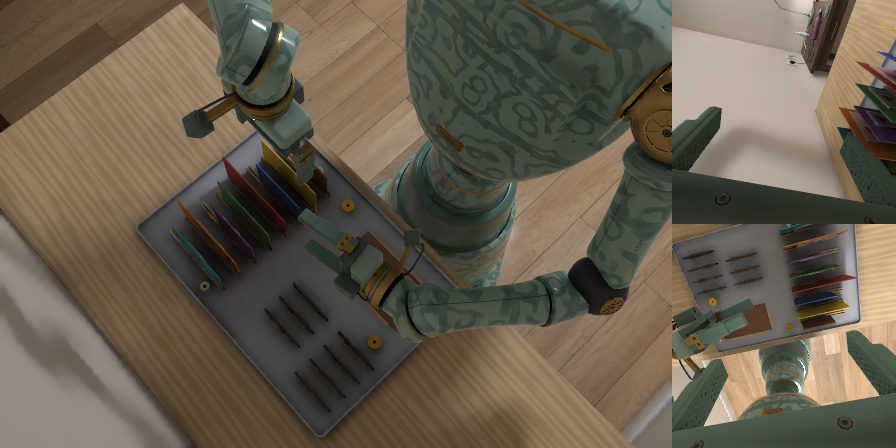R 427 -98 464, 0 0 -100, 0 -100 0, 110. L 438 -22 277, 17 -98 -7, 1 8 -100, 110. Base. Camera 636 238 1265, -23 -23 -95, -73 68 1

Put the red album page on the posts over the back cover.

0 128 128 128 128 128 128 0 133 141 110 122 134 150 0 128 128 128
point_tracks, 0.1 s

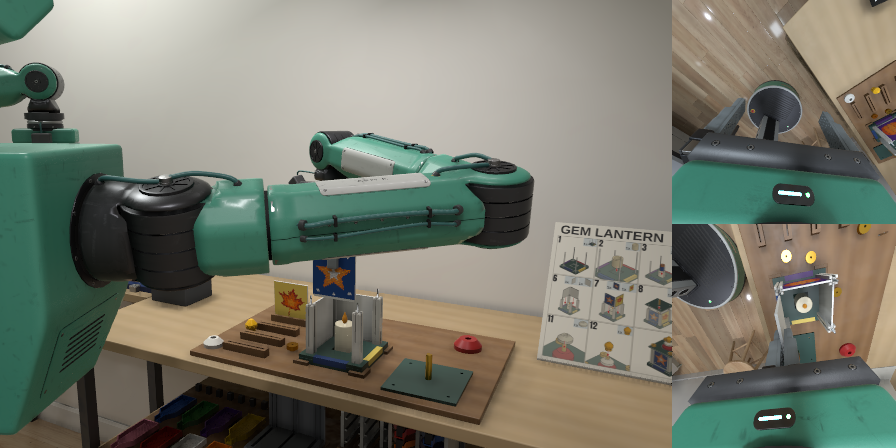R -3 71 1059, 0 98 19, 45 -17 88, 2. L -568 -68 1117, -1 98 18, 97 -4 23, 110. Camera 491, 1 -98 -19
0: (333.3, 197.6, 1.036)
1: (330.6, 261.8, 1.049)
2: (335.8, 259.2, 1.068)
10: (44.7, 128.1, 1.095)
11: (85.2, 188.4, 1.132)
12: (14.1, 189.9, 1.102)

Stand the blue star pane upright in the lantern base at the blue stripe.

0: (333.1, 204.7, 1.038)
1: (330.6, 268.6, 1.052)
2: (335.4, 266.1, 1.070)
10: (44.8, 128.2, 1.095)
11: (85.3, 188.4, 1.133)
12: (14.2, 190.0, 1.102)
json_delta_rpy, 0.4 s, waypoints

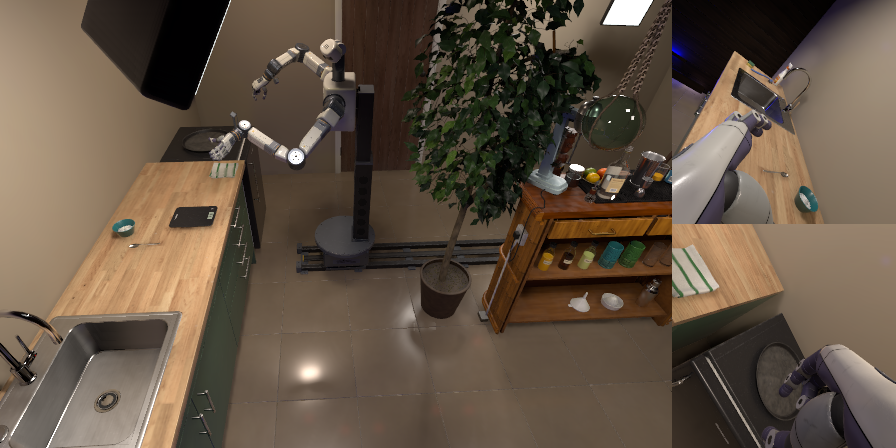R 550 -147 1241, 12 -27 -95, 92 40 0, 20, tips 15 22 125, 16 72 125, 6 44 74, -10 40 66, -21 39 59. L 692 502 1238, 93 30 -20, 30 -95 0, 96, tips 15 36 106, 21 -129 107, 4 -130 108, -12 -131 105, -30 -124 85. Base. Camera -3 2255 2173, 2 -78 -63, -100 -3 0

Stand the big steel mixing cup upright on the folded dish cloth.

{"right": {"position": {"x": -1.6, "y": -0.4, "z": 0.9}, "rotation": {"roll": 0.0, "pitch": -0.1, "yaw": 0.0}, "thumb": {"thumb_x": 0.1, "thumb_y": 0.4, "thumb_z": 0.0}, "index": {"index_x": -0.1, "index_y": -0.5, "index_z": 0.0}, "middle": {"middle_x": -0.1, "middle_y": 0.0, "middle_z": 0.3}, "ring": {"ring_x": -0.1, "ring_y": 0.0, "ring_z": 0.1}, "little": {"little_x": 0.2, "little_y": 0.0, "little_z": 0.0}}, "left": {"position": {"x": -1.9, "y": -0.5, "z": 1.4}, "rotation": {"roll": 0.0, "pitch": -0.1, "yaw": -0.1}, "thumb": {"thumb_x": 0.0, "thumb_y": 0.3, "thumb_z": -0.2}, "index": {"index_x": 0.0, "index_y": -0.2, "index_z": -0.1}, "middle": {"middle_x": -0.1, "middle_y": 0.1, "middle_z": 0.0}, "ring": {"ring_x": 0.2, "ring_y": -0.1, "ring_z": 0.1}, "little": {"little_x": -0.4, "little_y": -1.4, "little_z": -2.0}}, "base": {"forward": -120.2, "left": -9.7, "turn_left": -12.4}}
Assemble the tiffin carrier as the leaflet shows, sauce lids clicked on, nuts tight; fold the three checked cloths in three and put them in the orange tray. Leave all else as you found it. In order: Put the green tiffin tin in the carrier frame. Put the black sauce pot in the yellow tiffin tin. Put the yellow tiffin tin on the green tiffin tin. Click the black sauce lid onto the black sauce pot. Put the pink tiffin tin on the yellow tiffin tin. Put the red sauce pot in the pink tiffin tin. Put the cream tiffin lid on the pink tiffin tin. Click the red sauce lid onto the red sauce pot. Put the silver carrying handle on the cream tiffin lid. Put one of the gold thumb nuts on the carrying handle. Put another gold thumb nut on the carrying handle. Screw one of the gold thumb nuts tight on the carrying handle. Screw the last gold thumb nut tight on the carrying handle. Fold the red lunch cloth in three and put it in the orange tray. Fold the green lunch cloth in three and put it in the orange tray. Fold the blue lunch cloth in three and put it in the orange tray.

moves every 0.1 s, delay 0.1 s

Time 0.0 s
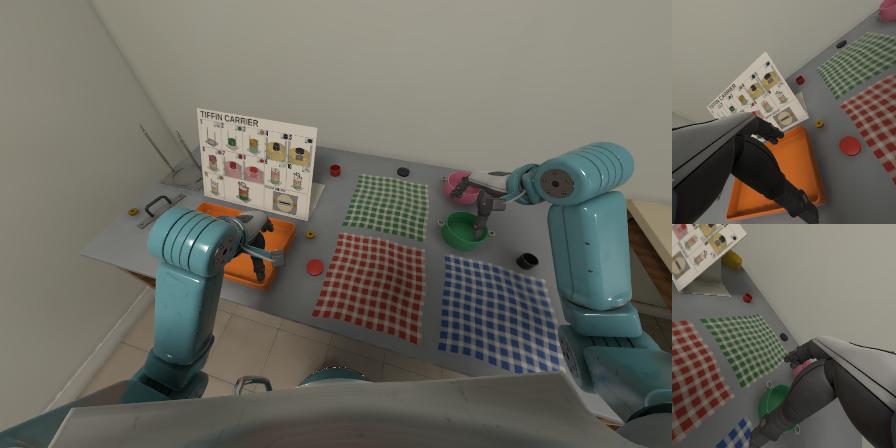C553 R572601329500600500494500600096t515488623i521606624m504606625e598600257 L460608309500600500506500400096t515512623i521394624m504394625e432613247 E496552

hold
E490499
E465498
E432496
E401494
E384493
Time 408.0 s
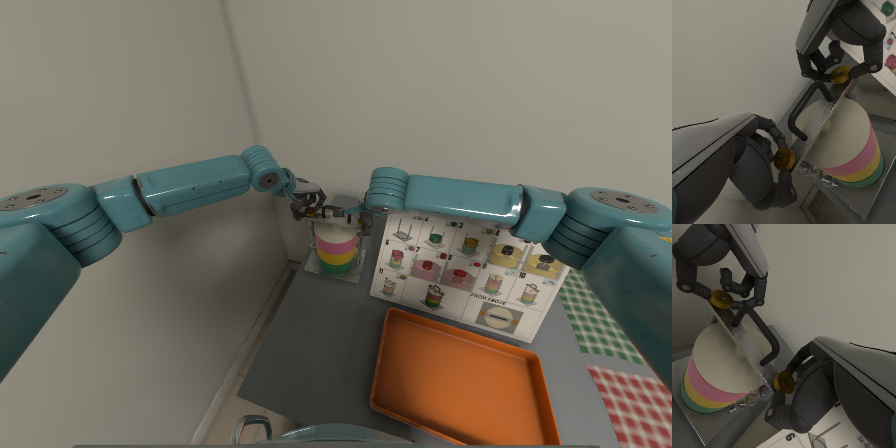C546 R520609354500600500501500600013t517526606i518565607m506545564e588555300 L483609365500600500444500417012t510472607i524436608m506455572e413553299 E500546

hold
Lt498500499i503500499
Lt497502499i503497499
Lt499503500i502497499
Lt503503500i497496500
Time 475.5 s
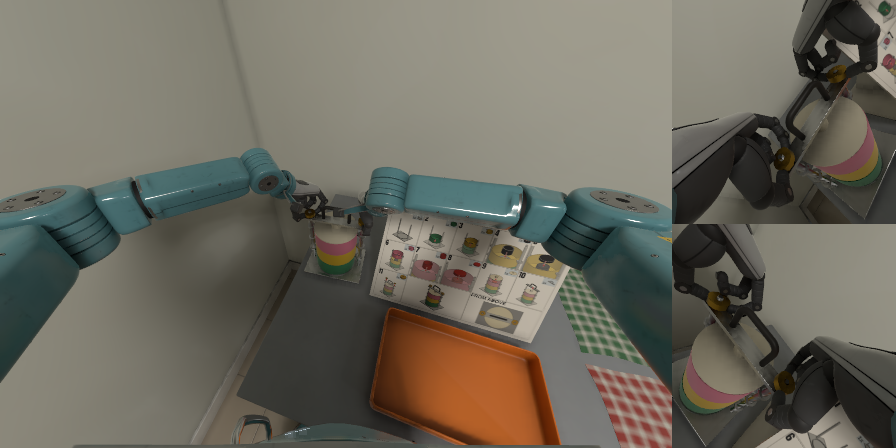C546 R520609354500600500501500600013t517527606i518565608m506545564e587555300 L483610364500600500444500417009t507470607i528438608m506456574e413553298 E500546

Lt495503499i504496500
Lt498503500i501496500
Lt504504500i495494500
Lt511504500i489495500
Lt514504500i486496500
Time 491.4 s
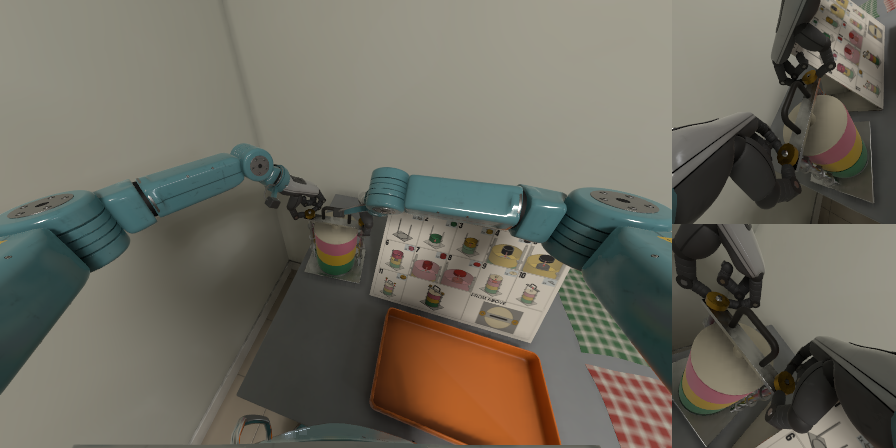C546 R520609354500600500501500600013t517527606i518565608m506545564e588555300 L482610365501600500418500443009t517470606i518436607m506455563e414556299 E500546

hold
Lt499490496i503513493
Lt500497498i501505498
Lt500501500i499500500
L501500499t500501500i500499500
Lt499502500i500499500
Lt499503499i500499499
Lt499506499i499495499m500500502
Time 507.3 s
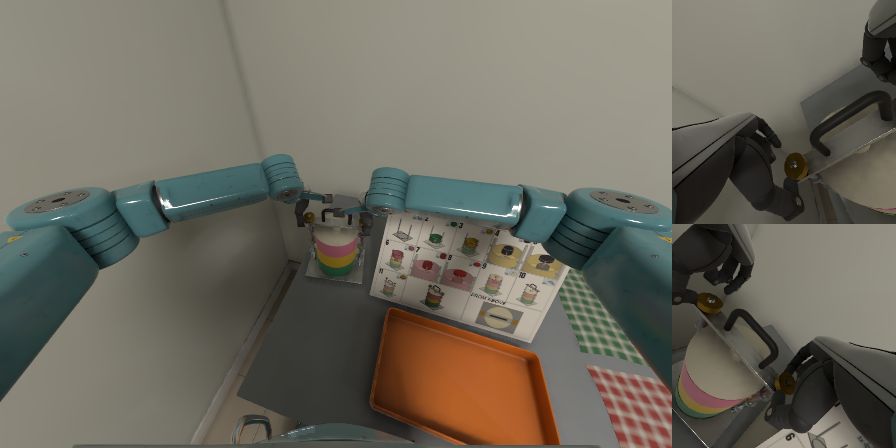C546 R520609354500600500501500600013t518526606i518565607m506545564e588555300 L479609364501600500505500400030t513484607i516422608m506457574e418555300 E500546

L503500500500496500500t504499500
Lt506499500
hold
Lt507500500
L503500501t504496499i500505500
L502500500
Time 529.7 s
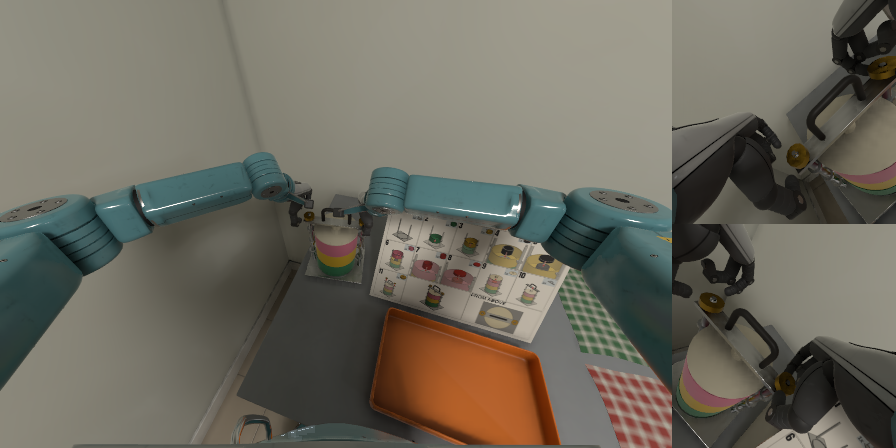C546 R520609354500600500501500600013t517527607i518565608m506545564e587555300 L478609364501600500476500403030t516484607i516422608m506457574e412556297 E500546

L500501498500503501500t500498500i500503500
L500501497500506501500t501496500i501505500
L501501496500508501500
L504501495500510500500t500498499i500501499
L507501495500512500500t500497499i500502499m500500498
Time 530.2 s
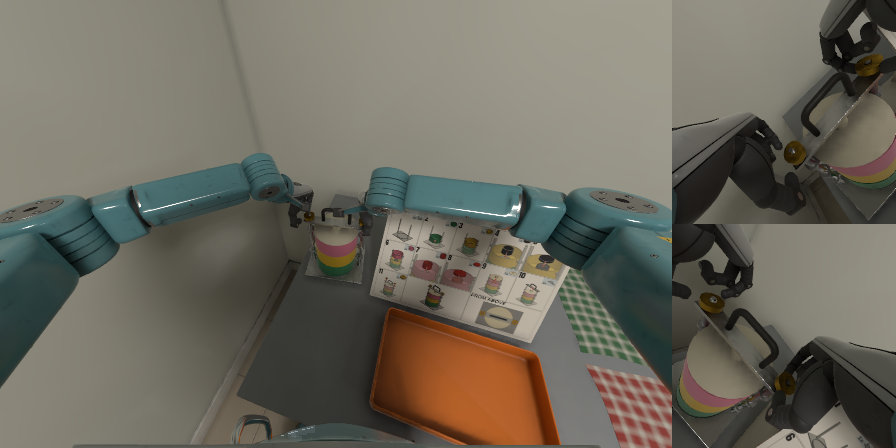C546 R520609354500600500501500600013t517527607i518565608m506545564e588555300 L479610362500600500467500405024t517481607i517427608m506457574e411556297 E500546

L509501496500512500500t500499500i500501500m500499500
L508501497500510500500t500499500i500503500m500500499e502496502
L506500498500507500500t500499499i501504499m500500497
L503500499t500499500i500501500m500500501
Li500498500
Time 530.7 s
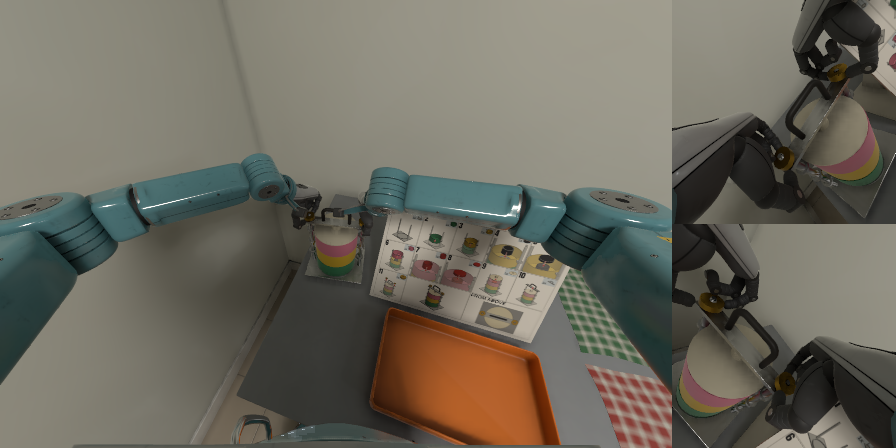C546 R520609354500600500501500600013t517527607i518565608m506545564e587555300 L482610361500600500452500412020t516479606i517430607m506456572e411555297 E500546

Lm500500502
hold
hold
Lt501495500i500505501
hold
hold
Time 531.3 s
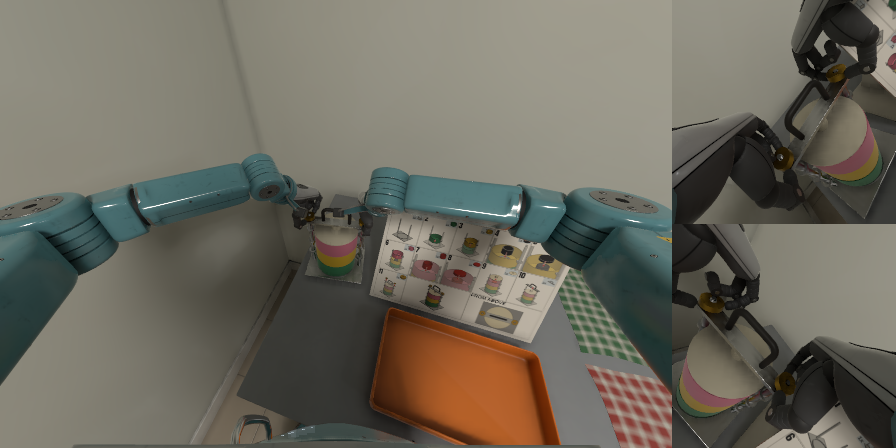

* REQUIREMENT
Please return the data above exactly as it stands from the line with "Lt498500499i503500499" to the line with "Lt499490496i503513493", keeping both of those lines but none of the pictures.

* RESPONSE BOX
Lt498500499i503500499
Lt497502499i503497499
Lt499503500i502497499
Lt503503500i497496500
Time 475.5 s
C546 R520609354500600500501500600013t517527606i518565608m506545564e587555300 L483610364500600500444500417009t507470607i528438608m506456574e413553298 E500546

Lt495503499i504496500
Lt498503500i501496500
Lt504504500i495494500
Lt511504500i489495500
Lt514504500i486496500
Time 491.4 s
C546 R520609354500600500501500600013t517527606i518565608m506545564e588555300 L482610365501600500418500443009t517470606i518436607m506455563e414556299 E500546

hold
Lt499490496i503513493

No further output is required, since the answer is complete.